Tackling RAG Challenges: A Developer's Pursuit of Citation Accuracy and Halving Hallucinations
Building a robust Retrieval-Augmented Generation (RAG) pipeline is a common objective for many developers, often forming a key developer OKR (Objective and Key Result) in the pursuit of more intelligent applications. However, even with sophisticated setups, persistent issues like inaccurate citations and LLM hallucinations can severely impact user experience. A recent GitHub discussion highlighted these very challenges in a custom Parent-Child RAG pipeline, offering valuable community insights and practical solutions.
The Sophisticated Setup and Its Snags
IchNarA, the discussion author, detailed a RAG stack designed for a local university study assistant. Their architecture included:
- Document Processing: MinerU + PyMuPDF to Markdown.
- Chunking: Custom ParentChildChunker (MarkdownHeaderTextSplitter + RecursiveCharacterTextSplitter) with large parent sections (~300-2400 chars) and smaller child chunks (~500 chars).
- Vector Store: FAISS (multilingual-e5-base) + BM25 hybrid with RRF fusion.
- Reranking: Cross-encoder (mmarco-mMiniLMv2-L12-H384-v1).
- Context Building: Retrieve → rerank → parent expansion (using ParentStore) → limited to ~9000 chars.
- Generation: LangGraph pipeline (rewrite → retrieve → rerank → expand → generate) with Gemma3:4B (Ollama), low temperature (0.0-0.1), and a repeat penalty (1.15).
Despite this advanced setup, two critical issues emerged: wrong/inconsistent page citations (model cites pages that don't contain information, or UI shows different pages) and occasional hallucinations + repetition (model repeats phrases or adds ungrounded information).
Solving the Citation Conundrum
The core problem identified by the community was a mismatch between the retrieval units (child chunks) and the generation/citation units (expanded parents). When the LLM generates from parent content, the UI's source_docs are still derived from child chunks, leading to incorrect page references.
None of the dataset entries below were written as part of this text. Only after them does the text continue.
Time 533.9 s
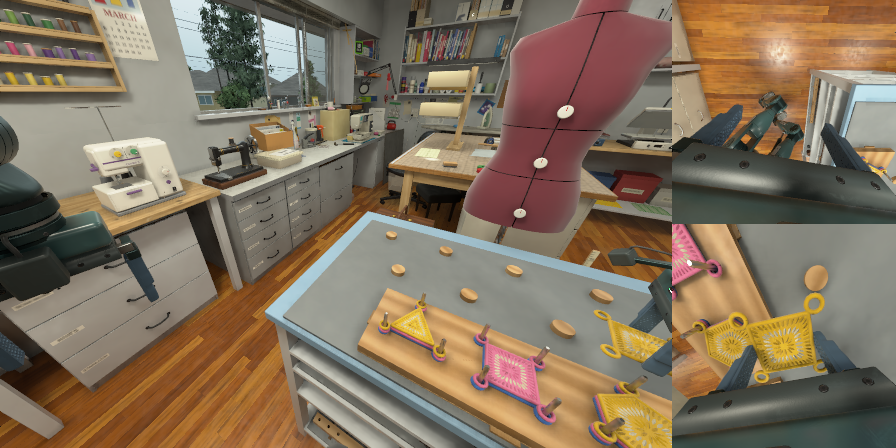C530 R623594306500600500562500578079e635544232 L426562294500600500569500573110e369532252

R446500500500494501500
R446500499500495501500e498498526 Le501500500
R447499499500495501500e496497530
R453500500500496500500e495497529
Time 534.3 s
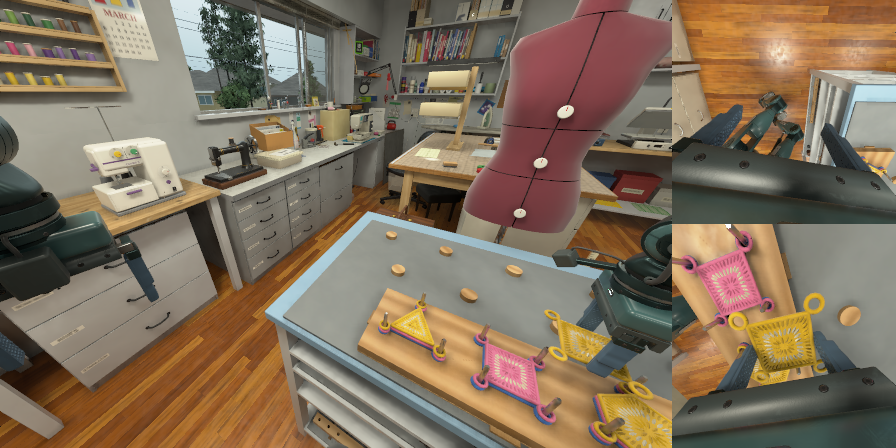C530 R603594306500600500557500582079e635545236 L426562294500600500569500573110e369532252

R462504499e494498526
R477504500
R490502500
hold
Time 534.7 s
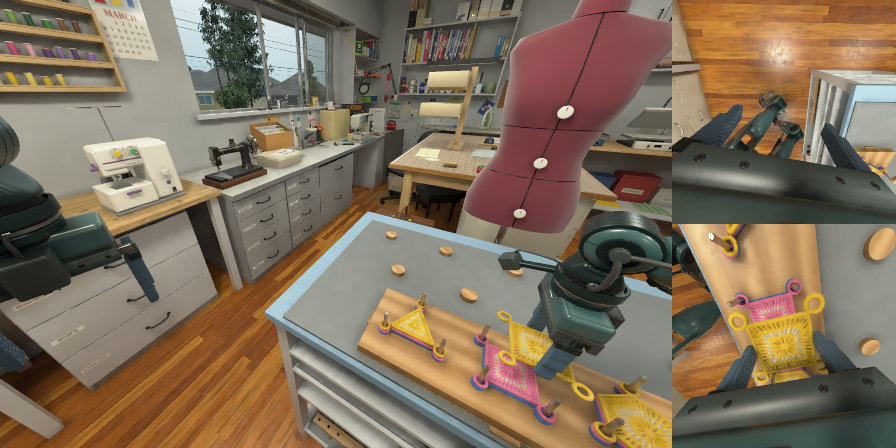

Gecko51's Solution: Aligning source_docs
The immediate fix suggested was to modify the _expand_node function in rag_graph.py. Instead of populating source_docs from reranked child docs, it should rebuild them from the expanded parent list. A more refined approach involves capturing child-level page references before expansion and reattaching them to the parent documents.
# Before parent expansion - save child page refs
child_page_map: dict[str, list[int]] = {}
for doc, _ in reranked_docs: # Assuming reranked_docs is available here
pid = doc.metadata.get("parent_id")
page = doc.metadata.get("page")
if pid and page is not None:
child_page_map.setdefault(pid, []).append(page)
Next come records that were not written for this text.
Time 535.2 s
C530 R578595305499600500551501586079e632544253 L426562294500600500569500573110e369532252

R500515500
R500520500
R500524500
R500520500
# ... (perform parent expansion) ...
for parent in expanded_parents: # Assuming expanded_parents is the result
pid = parent.metadata.get("parent_id") or parent.metadata.get("id")
matched = child_page_map.get(pid, [])
parent.metadata["cited_pages"] = sorted(set(matched))
This ensures that the source_docs returned to the UI carry the precise child-level page information, significantly improving citation accuracy.
Musaabhasan's Evidence Table Approach
For more robust citation, musaabhasan proposed keeping retrieval, generation, and citation units distinct. This involves passing structured evidence (e.g., an evidence table with ID, page, text span) to the LLM and post-validating every citation against this table.
Taming Hallucinations and Repetition
Hallucinations and repetition, especially with smaller local models like Gemma3:4B, often stem from context overload and insufficient model constraints.
- Context Size: The 9000-character context budget for a 4B model is quite aggressive. Gecko51 recommended reducing it to 5000-6000 characters.
- Strict System Prompt: Reinforcing grounding instructions in the system prompt for
_generate_nodeis crucial.
system_prompt = (
"Answer the question using ONLY the context provided. "
"If the answer is not in the context, say: I don't know. "
"Do not add any information that is not explicitly stated in the context."
)
repeat_penalty=1.15, Gecko51 suggested ensuring this is correctly applied in Ollama parameters, noting that num_ctx=8192 combined with this could still lead to loops in dense contexts.These adjustments help the LLM stay grounded and prevent it from generating ungrounded or repetitive text, aligning with the developer OKR of building reliable AI tools.
Key Takeaways for Developers
This discussion underscores that even with a sophisticated RAG architecture, meticulous alignment between document processing, retrieval, and generation is paramount. For developers optimizing RAG pipelines, focusing on:
- Ensuring citation metadata accurately reflects the content used for generation.
- Managing context windows appropriate for the LLM size.
- Implementing strict grounding prompts and repetition penalties.
can significantly improve the reliability and user experience of their AI applications, directly contributing to their development objectives.